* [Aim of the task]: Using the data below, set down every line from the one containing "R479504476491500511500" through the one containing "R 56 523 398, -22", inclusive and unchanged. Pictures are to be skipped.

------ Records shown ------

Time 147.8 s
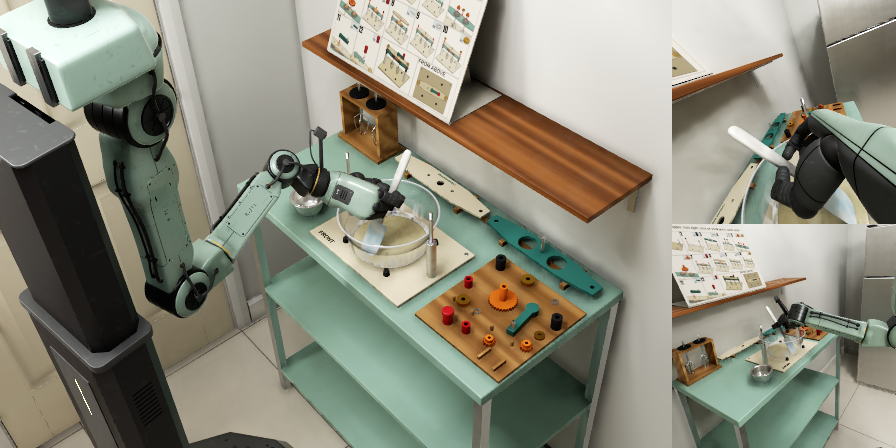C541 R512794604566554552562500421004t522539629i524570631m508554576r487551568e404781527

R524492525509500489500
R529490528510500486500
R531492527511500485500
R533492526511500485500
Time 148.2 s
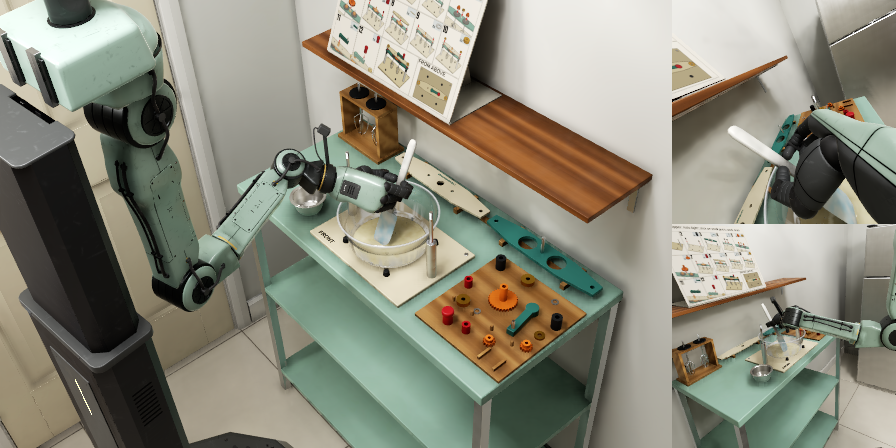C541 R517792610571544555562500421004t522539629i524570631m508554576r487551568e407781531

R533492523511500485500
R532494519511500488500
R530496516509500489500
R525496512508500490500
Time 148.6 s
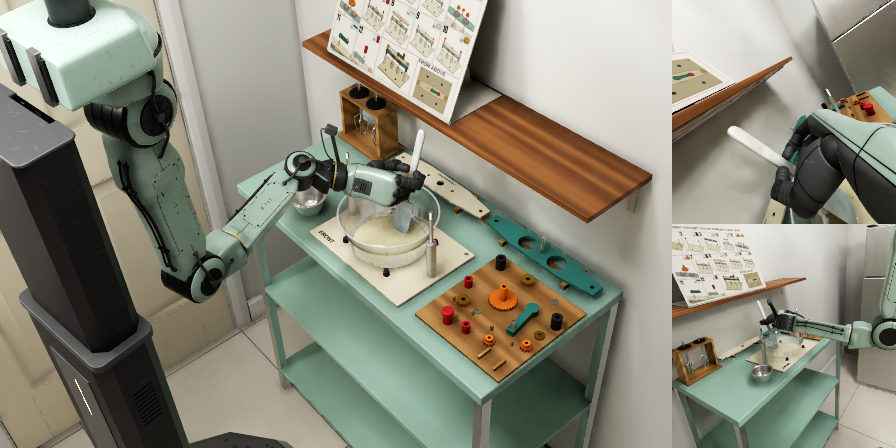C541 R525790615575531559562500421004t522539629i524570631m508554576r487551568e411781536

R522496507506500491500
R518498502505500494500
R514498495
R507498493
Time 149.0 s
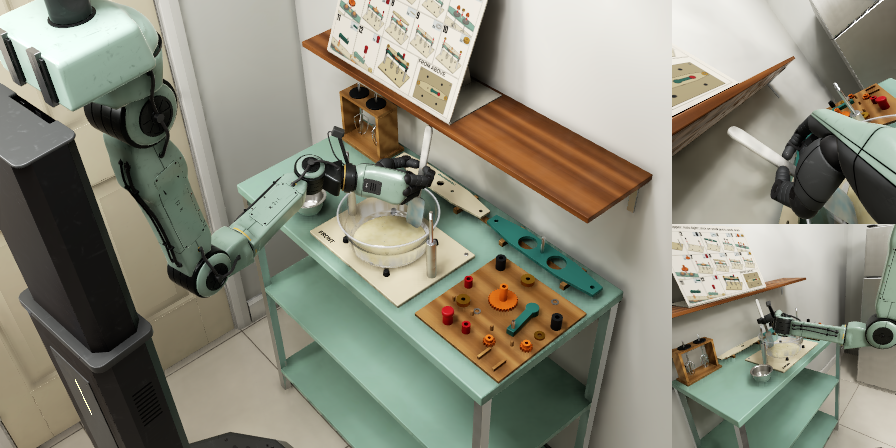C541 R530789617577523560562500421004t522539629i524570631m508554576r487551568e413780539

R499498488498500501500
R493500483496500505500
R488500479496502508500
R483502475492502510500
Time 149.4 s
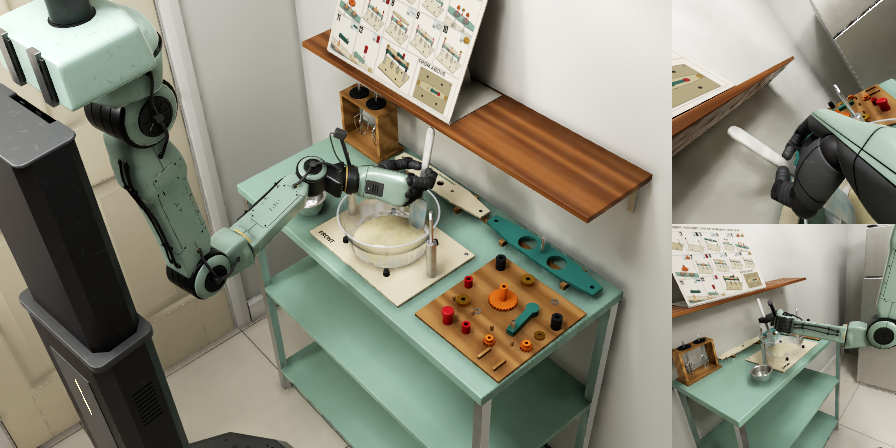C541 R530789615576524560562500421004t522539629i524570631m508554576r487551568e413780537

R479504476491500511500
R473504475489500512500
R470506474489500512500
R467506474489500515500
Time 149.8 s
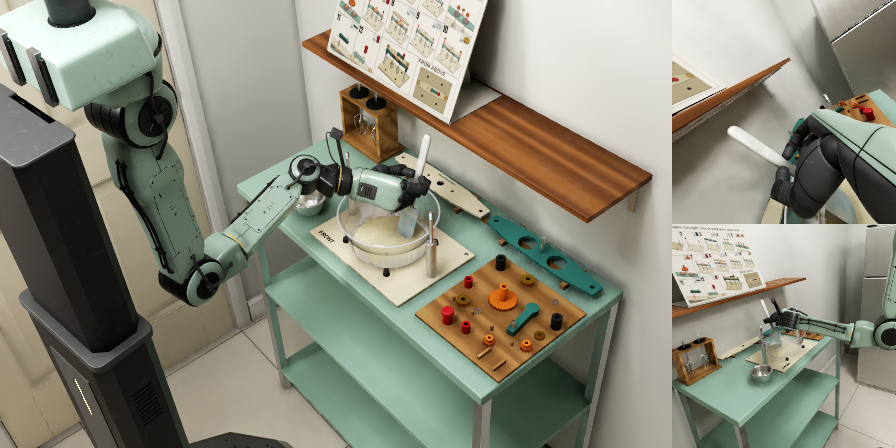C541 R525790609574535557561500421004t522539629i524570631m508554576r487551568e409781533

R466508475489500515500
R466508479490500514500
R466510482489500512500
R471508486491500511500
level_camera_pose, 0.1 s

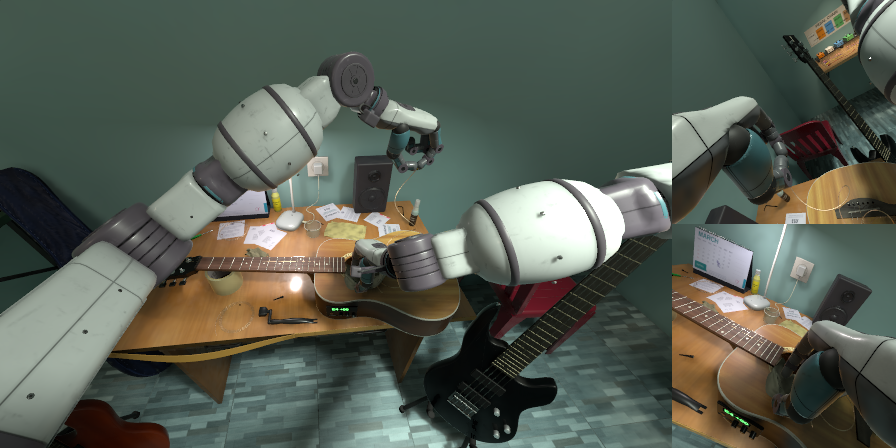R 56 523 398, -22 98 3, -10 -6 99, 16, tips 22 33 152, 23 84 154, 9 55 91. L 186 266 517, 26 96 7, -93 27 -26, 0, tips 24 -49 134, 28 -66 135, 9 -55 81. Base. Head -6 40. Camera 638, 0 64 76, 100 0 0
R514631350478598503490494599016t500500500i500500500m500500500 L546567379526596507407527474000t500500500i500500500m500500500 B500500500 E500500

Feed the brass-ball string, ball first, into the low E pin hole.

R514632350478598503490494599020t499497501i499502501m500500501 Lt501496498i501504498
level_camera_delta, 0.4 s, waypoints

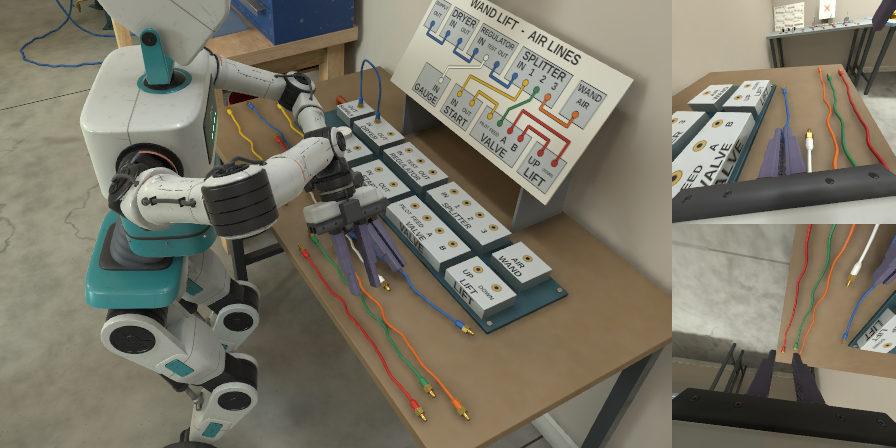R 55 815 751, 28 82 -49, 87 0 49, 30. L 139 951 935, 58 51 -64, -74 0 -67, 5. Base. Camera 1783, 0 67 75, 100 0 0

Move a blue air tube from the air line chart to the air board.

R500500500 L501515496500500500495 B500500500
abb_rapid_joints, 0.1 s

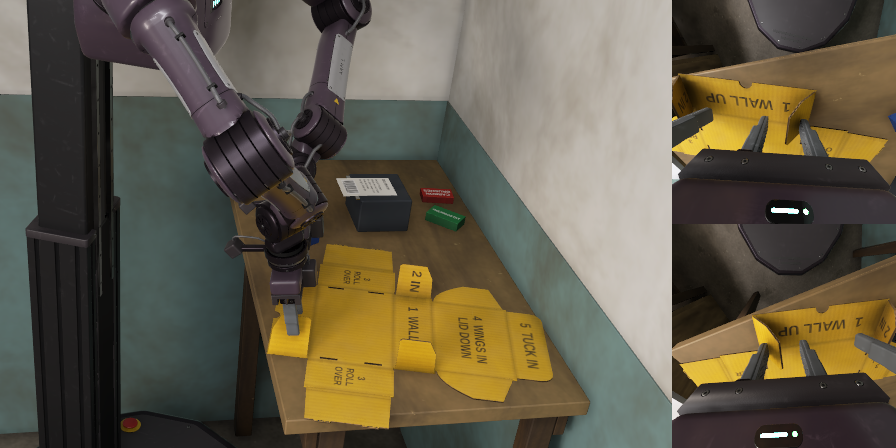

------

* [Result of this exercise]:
R479504476491500511500
R473504475489500512500
R470506474489500512500
R467506474489500515500
Time 149.8 s
C541 R525790609574535557561500421004t522539629i524570631m508554576r487551568e409781533

R466508475489500515500
R466508479490500514500
R466510482489500512500
R471508486491500511500
level_camera_pose, 0.1 s

R 56 523 398, -22 98 3, -10 -6 99, 16, tips 22 33 152, 23 84 154, 9 55 91. L 186 266 517, 26 96 7, -93 27 -26, 0, tips 24 -49 134, 28 -66 135, 9 -55 81. Base. Head -6 40. Camera 638, 0 64 76, 100 0 0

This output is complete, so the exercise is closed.